龙是中华民族的图腾和象征。
中国人自古以来就以龙为傲、认同自己是人文意义上龙的传人。在漫长的历史进程中,龙已渗入到中华民族始祖崇拜的文化脉络里,贯穿于中华文明发展的汤汤长河间。
作为神话性的动物,龙并不存在于现实生活中。那么龙的原形是什么?经历了哪些发展阶段?
值此龙年之际,中国网文化发展中心《话·龙》栏目推出系列文章,以我国新石器至夏商时期考古发现的龙纹为基础,简要梳理考古学视野下中华龙的起源、发展与传承,探讨龙逐渐融入中国传统文化基因和精神内核的脉络。
地缘与风物:仰韶时代与龙文化起源
中华龙文化历史悠久,在我国新石器时代的考古学文化中,距今7000—5500年的仰韶文化已开始出现原始的龙纹,如鱼龙、蛇龙、猪龙、鳄龙等。
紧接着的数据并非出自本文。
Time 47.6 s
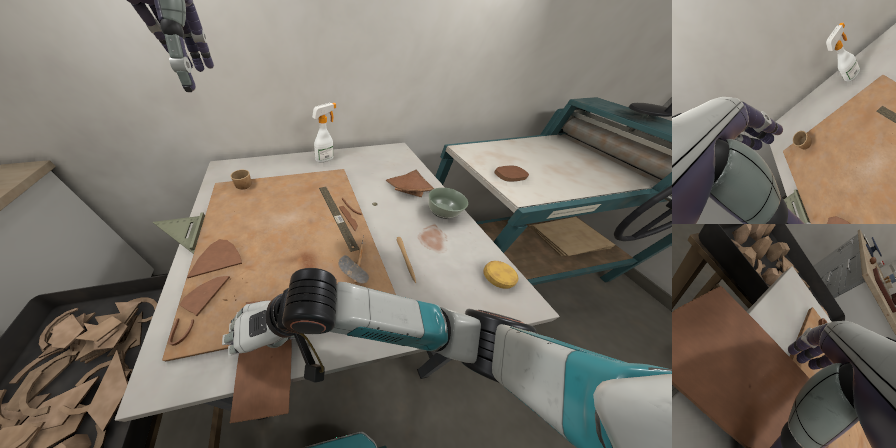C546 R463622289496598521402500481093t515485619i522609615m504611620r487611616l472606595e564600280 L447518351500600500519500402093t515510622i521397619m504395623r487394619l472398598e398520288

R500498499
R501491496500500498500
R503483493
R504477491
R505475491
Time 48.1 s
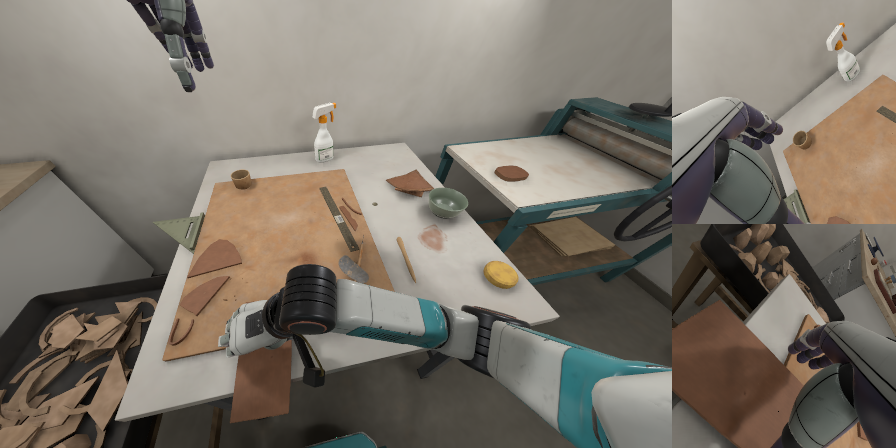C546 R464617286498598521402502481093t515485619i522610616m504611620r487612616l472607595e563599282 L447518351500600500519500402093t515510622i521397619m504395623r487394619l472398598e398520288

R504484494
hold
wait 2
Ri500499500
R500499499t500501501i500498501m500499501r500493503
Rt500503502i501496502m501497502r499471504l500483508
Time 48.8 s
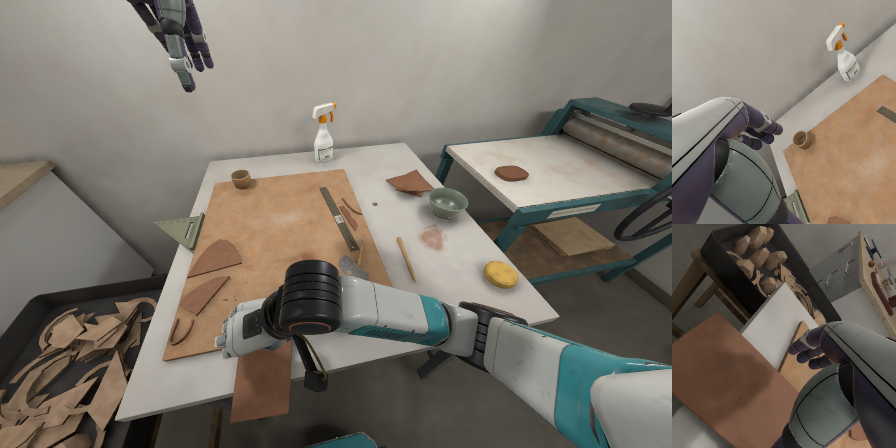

这些早期龙形文化遗存的产生,与自然崇拜密切相关。
这一阶段社会生产力水平低下,原始宗教盛行,提供了“万物有灵”的文化土壤。一些与早期文明生活关联紧密、或造成威慑的动植物,成为自然崇拜的对象。
从已有的考古资料来看,仰韶时代存在着四个不同的文化体系:东北地区的赵宝沟—红山文化系统,太行山—嵩山以西的仰韶文化系统,太行山—嵩山以东的后岗一期文化系统以及长江中游的大溪文化系统。
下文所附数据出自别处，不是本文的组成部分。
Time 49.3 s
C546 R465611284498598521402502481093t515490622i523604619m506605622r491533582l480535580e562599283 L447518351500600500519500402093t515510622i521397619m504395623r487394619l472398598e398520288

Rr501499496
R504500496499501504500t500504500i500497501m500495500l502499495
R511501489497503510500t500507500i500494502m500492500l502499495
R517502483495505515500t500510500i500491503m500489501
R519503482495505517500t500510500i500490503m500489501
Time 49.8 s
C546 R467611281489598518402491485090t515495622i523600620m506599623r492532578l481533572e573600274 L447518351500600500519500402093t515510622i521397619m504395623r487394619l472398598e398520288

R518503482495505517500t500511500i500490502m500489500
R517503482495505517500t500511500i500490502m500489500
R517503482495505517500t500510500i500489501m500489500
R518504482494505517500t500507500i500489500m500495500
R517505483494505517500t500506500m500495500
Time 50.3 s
不同文化系统孕育了不同的生活习惯和精神信仰,进而形成了四大自成体系的原始宗教区:东北地区祀蛇和猪,太行山以西崇鱼和鸟,太行山以东敬虎和鳄鱼,长江中游尊鳄鱼。这些动植物在先民崇拜、敬畏的文化滤镜下被逐渐神化,形象上更经由不断加工、融合、创新,形成了不同区域各有特色的原始龙形象。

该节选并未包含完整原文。